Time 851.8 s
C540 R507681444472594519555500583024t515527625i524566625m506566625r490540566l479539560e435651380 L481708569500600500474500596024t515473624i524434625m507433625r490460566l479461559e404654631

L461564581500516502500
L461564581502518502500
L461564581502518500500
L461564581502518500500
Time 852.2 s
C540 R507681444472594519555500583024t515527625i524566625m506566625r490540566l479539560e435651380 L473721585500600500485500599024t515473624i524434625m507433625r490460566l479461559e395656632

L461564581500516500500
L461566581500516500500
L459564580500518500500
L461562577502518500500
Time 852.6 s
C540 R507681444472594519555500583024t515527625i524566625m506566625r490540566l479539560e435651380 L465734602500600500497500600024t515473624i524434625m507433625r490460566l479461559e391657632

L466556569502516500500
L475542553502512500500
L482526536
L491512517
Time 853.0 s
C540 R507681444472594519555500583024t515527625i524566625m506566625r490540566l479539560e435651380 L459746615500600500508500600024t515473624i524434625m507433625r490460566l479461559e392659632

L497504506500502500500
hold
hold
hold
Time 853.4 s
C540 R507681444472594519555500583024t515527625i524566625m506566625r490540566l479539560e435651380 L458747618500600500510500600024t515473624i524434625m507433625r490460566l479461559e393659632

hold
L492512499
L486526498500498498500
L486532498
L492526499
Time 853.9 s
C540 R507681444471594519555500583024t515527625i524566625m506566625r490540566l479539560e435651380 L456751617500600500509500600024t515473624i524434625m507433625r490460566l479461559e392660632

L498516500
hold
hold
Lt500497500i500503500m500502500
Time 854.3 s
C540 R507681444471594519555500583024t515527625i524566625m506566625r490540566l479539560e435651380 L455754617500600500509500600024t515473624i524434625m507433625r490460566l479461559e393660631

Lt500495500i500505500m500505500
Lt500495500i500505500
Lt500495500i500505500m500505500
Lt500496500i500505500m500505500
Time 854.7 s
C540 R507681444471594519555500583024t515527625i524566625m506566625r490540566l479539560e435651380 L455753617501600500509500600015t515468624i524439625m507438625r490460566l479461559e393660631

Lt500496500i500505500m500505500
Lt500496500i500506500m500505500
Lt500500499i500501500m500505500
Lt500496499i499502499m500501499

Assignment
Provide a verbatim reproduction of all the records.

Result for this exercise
Time 851.8 s
C540 R507681444472594519555500583024t515527625i524566625m506566625r490540566l479539560e435651380 L481708569500600500474500596024t515473624i524434625m507433625r490460566l479461559e404654631

L461564581500516502500
L461564581502518502500
L461564581502518500500
L461564581502518500500
Time 852.2 s
C540 R507681444472594519555500583024t515527625i524566625m506566625r490540566l479539560e435651380 L473721585500600500485500599024t515473624i524434625m507433625r490460566l479461559e395656632

L461564581500516500500
L461566581500516500500
L459564580500518500500
L461562577502518500500
Time 852.6 s
C540 R507681444472594519555500583024t515527625i524566625m506566625r490540566l479539560e435651380 L465734602500600500497500600024t515473624i524434625m507433625r490460566l479461559e391657632

L466556569502516500500
L475542553502512500500
L482526536
L491512517
Time 853.0 s
C540 R507681444472594519555500583024t515527625i524566625m506566625r490540566l479539560e435651380 L459746615500600500508500600024t515473624i524434625m507433625r490460566l479461559e392659632

L497504506500502500500
hold
hold
hold
Time 853.4 s
C540 R507681444472594519555500583024t515527625i524566625m506566625r490540566l479539560e435651380 L458747618500600500510500600024t515473624i524434625m507433625r490460566l479461559e393659632

hold
L492512499
L486526498500498498500
L486532498
L492526499
Time 853.9 s
C540 R507681444471594519555500583024t515527625i524566625m506566625r490540566l479539560e435651380 L456751617500600500509500600024t515473624i524434625m507433625r490460566l479461559e392660632

L498516500
hold
hold
Lt500497500i500503500m500502500
Time 854.3 s
C540 R507681444471594519555500583024t515527625i524566625m506566625r490540566l479539560e435651380 L455754617500600500509500600024t515473624i524434625m507433625r490460566l479461559e393660631

Lt500495500i500505500m500505500
Lt500495500i500505500
Lt500495500i500505500m500505500
Lt500496500i500505500m500505500
Time 854.7 s
C540 R507681444471594519555500583024t515527625i524566625m506566625r490540566l479539560e435651380 L455753617501600500509500600015t515468624i524439625m507438625r490460566l479461559e393660631

Lt500496500i500505500m500505500
Lt500496500i500506500m500505500
Lt500500499i500501500m500505500
Lt500496499i499502499m500501499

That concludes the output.